A backlink audit evaluates all external links pointing to a website, identifies the good and bad links, develops a strategy for optimizing your backlinks, and compares your backlink performance with other websites in your industry. Engaging in this backlink analysis helps you find out areas where you can improve your search ranking.
Use these three backlink audit tips to assure that you’re earning a competitive number of quality backlinks:
1. Comparing your backlinks to your competitors’
The first step of a backlink audit is to check the number of backlinks your website has in comparison to your competitors’. SEMRush is a great tool for this. SEMRush is a tool that shows different SEO stats, such as the number of backlinks a website has or keywords a website is ranking for. To see the SEO stats for a particular website, go to SEMRush and enter the website URL in the search bar.
2. Identify the quality of your backlinks
Not all backlinks are the same. Backlinks from high authority websites such as established online publications or business group websites are good backlinks. Backlinks from low-credibility websites such as spam websites are bad. You can check the types of backlinks your website has by entering your URL in SEMRush or go to your Google Search Console account and download all your links. You can check whether a website is a poisonous website by using Moz Link Explorer’s Spam Score feature (subscription required).
A Spam Score indicates how spammy a website is perceived to be. Spam Score is based on Moz’s machine learning model which identified 27 common features among the millions of banned or penalized sites in the data we fed it.
- A score of 1%-30% is considered a Low Spam Score.

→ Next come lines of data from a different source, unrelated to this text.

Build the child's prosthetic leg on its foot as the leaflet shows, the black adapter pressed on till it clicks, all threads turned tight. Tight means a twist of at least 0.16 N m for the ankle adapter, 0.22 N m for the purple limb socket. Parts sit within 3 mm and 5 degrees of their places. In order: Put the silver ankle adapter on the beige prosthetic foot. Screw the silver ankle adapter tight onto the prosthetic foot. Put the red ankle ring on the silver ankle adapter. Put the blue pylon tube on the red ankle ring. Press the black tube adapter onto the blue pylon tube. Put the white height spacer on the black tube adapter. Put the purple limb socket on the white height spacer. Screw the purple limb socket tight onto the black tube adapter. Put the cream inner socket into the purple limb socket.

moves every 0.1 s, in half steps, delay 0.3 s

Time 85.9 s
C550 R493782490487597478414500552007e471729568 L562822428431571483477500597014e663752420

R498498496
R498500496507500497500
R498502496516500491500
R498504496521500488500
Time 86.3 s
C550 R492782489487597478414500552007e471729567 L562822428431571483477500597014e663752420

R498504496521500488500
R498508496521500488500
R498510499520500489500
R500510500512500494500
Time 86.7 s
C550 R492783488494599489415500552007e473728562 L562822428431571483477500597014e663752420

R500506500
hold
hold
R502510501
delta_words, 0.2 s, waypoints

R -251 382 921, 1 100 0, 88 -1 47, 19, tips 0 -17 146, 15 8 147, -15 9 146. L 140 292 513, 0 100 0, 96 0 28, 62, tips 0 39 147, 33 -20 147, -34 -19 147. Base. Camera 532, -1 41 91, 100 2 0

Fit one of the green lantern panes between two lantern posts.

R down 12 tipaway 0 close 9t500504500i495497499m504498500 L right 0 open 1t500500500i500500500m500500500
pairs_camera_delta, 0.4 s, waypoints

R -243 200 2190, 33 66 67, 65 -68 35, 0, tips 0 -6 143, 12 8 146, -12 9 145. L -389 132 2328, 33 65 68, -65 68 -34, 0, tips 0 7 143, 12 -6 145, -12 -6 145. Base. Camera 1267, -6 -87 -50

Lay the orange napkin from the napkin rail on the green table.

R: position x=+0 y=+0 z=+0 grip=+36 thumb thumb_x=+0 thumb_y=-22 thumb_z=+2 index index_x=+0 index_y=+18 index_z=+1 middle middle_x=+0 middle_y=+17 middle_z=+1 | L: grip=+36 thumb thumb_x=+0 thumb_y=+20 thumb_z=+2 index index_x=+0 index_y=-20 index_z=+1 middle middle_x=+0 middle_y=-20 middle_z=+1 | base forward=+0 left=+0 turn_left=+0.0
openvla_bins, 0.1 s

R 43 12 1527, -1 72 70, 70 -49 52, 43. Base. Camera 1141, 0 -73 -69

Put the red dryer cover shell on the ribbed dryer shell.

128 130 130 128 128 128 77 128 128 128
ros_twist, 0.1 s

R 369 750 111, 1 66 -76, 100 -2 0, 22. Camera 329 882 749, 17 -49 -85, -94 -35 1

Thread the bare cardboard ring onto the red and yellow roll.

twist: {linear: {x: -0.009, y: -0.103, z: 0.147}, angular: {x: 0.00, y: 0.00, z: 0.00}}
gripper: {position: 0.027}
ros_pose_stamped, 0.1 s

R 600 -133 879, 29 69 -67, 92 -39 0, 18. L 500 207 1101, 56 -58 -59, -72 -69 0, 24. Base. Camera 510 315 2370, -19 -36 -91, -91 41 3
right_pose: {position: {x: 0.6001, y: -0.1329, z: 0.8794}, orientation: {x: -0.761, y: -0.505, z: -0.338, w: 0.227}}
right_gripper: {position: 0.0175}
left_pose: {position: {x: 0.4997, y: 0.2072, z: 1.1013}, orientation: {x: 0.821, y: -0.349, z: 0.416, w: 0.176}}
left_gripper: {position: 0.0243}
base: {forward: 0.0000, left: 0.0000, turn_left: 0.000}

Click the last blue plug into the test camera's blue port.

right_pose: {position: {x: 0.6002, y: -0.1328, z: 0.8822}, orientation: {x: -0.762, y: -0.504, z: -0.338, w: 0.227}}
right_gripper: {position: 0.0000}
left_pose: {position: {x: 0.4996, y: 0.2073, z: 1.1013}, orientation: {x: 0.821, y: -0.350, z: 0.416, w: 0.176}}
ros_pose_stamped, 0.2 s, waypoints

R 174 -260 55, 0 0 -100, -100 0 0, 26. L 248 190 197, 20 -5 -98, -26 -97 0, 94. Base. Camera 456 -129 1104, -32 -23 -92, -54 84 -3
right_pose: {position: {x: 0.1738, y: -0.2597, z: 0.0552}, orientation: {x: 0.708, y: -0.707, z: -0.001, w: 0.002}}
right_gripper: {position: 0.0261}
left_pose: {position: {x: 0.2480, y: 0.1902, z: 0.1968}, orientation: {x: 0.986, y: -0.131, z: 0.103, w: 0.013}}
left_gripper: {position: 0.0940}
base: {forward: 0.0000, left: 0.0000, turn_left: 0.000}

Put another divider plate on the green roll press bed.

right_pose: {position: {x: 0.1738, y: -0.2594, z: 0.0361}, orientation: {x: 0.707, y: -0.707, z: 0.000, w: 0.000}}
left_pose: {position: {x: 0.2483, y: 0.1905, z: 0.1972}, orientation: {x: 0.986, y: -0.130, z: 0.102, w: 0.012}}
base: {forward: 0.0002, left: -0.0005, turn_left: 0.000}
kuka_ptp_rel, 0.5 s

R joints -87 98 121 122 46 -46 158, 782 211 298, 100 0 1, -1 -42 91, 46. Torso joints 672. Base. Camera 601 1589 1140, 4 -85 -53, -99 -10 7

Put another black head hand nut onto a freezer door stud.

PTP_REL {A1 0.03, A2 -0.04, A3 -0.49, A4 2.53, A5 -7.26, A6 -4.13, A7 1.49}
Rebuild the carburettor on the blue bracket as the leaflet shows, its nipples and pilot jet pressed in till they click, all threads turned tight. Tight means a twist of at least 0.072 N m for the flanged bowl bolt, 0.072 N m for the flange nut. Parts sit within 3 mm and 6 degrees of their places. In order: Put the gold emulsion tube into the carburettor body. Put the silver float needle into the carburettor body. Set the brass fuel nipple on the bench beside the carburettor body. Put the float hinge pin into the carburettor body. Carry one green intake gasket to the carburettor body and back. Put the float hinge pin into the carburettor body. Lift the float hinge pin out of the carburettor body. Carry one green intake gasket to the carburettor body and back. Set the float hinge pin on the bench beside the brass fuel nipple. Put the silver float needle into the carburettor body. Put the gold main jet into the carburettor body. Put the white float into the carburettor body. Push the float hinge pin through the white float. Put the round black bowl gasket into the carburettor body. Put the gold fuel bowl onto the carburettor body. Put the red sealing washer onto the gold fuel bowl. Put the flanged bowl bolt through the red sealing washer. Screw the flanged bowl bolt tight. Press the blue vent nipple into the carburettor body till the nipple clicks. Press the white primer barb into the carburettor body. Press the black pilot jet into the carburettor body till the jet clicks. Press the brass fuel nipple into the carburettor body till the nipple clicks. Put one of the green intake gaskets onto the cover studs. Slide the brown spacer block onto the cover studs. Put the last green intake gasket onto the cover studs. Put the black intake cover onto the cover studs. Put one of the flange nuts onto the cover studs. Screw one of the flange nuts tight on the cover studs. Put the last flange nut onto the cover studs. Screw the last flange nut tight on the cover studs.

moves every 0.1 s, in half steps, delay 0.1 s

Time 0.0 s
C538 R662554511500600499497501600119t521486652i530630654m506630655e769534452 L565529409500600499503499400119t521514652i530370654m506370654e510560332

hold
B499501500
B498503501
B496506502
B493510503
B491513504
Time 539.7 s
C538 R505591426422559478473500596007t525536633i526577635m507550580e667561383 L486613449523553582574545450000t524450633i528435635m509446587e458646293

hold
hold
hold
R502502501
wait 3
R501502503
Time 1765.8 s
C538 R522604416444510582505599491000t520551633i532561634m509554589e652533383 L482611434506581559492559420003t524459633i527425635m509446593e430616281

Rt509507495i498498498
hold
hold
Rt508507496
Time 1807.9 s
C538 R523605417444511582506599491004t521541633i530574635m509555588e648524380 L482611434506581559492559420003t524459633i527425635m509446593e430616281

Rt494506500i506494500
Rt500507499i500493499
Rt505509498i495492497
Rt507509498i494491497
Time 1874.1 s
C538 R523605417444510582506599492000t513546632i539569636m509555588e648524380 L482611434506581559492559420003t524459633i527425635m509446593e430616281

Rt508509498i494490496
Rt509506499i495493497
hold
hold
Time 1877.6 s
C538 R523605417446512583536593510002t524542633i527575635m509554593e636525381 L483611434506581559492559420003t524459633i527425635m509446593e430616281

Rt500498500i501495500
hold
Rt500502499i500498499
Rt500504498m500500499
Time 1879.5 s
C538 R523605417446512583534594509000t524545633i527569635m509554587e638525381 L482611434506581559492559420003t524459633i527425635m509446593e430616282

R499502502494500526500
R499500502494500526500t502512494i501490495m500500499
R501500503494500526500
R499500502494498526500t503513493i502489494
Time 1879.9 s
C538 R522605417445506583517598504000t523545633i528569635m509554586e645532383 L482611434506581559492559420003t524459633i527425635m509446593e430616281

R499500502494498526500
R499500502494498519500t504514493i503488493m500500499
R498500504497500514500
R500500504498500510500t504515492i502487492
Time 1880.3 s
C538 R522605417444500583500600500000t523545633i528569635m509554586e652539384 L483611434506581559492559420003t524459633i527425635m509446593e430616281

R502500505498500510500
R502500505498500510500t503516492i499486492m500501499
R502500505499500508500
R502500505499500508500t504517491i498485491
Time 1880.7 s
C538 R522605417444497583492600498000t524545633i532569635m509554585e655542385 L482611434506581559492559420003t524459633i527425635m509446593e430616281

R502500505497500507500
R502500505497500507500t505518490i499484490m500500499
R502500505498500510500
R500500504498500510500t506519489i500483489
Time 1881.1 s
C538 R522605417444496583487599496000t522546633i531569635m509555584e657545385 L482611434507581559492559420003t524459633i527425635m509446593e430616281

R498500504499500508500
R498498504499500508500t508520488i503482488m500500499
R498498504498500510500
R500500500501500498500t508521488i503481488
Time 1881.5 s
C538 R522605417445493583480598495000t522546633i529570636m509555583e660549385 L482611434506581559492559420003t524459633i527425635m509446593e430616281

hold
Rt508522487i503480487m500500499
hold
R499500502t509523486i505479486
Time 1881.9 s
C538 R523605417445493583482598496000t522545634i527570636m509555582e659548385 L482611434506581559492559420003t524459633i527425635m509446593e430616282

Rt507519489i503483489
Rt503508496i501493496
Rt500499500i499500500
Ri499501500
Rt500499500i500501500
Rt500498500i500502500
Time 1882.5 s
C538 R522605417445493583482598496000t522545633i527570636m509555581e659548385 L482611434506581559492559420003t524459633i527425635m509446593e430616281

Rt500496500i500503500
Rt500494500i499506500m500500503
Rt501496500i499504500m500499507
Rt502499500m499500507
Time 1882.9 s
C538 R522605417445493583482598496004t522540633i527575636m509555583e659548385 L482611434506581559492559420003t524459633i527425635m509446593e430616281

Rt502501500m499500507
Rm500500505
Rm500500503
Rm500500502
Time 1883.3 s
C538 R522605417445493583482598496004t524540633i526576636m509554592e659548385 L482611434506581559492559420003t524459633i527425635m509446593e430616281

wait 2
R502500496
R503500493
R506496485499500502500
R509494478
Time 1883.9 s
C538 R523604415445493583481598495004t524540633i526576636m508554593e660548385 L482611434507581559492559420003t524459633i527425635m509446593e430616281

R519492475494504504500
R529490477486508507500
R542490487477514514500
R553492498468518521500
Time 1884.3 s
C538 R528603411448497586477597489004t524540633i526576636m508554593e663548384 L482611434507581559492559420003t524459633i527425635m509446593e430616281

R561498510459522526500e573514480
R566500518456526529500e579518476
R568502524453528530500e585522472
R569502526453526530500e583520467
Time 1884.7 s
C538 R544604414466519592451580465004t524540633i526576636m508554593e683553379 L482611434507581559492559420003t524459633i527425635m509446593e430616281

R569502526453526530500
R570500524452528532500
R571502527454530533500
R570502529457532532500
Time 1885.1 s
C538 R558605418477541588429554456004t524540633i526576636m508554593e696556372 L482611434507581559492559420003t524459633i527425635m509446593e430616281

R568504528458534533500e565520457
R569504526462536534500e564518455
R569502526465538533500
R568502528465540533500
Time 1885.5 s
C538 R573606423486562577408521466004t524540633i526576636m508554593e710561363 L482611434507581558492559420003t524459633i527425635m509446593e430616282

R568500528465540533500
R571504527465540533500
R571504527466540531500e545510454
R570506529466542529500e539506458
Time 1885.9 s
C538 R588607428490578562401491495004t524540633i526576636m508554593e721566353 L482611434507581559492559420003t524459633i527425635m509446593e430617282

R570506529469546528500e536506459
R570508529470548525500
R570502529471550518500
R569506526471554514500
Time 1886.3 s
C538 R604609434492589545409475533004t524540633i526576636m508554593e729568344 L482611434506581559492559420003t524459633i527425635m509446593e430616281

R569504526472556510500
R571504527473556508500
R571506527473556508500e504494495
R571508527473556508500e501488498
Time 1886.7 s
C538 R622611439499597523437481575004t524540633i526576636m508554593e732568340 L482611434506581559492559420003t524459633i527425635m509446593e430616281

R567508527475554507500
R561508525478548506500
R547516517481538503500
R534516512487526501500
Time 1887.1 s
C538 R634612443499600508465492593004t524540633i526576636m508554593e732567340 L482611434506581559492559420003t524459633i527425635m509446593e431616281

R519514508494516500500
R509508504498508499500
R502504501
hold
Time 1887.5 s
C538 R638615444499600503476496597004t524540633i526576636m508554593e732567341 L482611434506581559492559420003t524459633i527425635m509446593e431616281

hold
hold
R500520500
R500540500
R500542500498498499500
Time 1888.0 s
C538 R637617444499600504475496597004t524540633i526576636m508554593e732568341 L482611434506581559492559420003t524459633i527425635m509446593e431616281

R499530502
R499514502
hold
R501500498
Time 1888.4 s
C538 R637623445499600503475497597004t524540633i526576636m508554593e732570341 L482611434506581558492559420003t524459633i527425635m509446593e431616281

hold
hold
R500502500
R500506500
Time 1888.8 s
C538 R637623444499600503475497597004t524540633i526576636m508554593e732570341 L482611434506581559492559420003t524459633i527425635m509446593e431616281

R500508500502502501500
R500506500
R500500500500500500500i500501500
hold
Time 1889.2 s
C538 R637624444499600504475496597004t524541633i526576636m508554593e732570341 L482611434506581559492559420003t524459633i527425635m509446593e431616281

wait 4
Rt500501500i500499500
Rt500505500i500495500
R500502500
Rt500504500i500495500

- A score of 31%-60% is considered a Medium Spam Score.
- A score of 61%-100% is considered a High Spam Score.
A high Spam Score for a site doesn’t mean the site is necessarily spam. It’s a sign that you should do some more investigation into the quality and relevance of this site. If you find out that one of your website’s backlinks is indeed spam, you can disavow it in order to protect your rankings. We’ll cover disavowing a backlink in the next section.
3. Disavow bad links
Once you’ve identified bad links linking to your website, you can disavow them, which means disconnecting any associations of those links with your website. The external links will still link to your website, but Google will understand that there’s no association between those external links and your website, and those external links will not affect your search ranking.
To disavow backlinks, go to your Google Search Console account, go to the disavow links tool page, and upload a list of backlinks you want to disavow. You can find steps for disavowing links at Google’s Search Console Help guideline.
The number of quality backlinks a website has remains a vital component of a website’s search ranking. Quality backlinks indicate to Google that a website is credible and authoritative, and Google will rank the site accordingly in its search results. Conversely, spammy or low-quality backlinks negatively impact a website’s search ranking. By performing a backlink audit using the steps above, you can compare the number of backlinks your website has with your competitors’, identify good and poor backlinks, and disavow poor backlinks from your website. Engaging in this backlink audit helps to determine areas of improvement that will boost your search rankings in the long run.